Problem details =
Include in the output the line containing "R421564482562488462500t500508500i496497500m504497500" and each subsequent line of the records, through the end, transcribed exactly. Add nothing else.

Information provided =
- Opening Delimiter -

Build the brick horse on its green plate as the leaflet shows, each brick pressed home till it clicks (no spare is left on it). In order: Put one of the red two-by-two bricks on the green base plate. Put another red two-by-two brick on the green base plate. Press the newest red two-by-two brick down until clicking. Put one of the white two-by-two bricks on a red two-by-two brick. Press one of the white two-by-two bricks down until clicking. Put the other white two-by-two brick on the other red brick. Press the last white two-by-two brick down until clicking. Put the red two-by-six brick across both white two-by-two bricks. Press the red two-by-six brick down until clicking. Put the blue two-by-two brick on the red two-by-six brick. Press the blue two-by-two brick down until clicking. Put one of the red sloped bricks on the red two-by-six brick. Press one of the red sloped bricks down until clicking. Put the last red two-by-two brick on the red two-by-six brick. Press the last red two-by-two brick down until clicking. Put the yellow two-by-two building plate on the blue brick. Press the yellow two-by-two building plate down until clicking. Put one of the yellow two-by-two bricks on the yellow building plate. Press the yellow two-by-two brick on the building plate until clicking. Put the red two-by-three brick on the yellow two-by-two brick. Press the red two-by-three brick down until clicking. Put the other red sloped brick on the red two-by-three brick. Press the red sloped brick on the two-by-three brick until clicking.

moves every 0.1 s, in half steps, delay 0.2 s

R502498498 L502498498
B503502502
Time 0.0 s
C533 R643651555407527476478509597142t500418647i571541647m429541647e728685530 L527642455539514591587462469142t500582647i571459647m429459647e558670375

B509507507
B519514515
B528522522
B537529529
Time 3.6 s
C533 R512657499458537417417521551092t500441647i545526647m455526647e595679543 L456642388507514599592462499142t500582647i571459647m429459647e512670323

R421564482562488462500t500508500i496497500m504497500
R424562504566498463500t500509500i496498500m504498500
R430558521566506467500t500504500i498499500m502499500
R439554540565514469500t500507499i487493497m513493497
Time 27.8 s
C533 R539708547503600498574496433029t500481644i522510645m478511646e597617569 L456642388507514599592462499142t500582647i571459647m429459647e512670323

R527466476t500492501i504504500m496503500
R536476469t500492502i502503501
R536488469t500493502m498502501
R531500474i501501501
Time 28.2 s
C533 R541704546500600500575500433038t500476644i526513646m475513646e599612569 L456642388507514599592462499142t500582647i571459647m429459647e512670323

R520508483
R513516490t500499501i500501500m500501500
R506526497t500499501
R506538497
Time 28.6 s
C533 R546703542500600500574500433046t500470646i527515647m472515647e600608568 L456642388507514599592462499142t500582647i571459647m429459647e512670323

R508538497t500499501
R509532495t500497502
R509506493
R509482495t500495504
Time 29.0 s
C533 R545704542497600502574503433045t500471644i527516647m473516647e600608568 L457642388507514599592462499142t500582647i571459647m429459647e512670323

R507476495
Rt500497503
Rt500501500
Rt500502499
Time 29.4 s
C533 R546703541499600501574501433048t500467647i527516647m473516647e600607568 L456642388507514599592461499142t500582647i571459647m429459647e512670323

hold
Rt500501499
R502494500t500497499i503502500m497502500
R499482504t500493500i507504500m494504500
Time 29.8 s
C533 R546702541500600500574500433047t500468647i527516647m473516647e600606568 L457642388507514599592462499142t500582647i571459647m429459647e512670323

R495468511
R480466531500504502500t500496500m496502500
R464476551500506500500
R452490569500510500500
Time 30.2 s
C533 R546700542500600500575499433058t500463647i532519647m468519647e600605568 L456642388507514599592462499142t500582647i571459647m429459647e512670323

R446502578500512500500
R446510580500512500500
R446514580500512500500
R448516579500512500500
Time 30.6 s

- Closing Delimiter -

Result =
R421564482562488462500t500508500i496497500m504497500
R424562504566498463500t500509500i496498500m504498500
R430558521566506467500t500504500i498499500m502499500
R439554540565514469500t500507499i487493497m513493497
Time 27.8 s
C533 R539708547503600498574496433029t500481644i522510645m478511646e597617569 L456642388507514599592462499142t500582647i571459647m429459647e512670323

R527466476t500492501i504504500m496503500
R536476469t500492502i502503501
R536488469t500493502m498502501
R531500474i501501501
Time 28.2 s
C533 R541704546500600500575500433038t500476644i526513646m475513646e599612569 L456642388507514599592462499142t500582647i571459647m429459647e512670323

R520508483
R513516490t500499501i500501500m500501500
R506526497t500499501
R506538497
Time 28.6 s
C533 R546703542500600500574500433046t500470646i527515647m472515647e600608568 L456642388507514599592462499142t500582647i571459647m429459647e512670323

R508538497t500499501
R509532495t500497502
R509506493
R509482495t500495504
Time 29.0 s
C533 R545704542497600502574503433045t500471644i527516647m473516647e600608568 L457642388507514599592462499142t500582647i571459647m429459647e512670323

R507476495
Rt500497503
Rt500501500
Rt500502499
Time 29.4 s
C533 R546703541499600501574501433048t500467647i527516647m473516647e600607568 L456642388507514599592461499142t500582647i571459647m429459647e512670323

hold
Rt500501499
R502494500t500497499i503502500m497502500
R499482504t500493500i507504500m494504500
Time 29.8 s
C533 R546702541500600500574500433047t500468647i527516647m473516647e600606568 L457642388507514599592462499142t500582647i571459647m429459647e512670323

R495468511
R480466531500504502500t500496500m496502500
R464476551500506500500
R452490569500510500500
Time 30.2 s
C533 R546700542500600500575499433058t500463647i532519647m468519647e600605568 L456642388507514599592462499142t500582647i571459647m429459647e512670323

R446502578500512500500
R446510580500512500500
R446514580500512500500
R448516579500512500500
Time 30.6 s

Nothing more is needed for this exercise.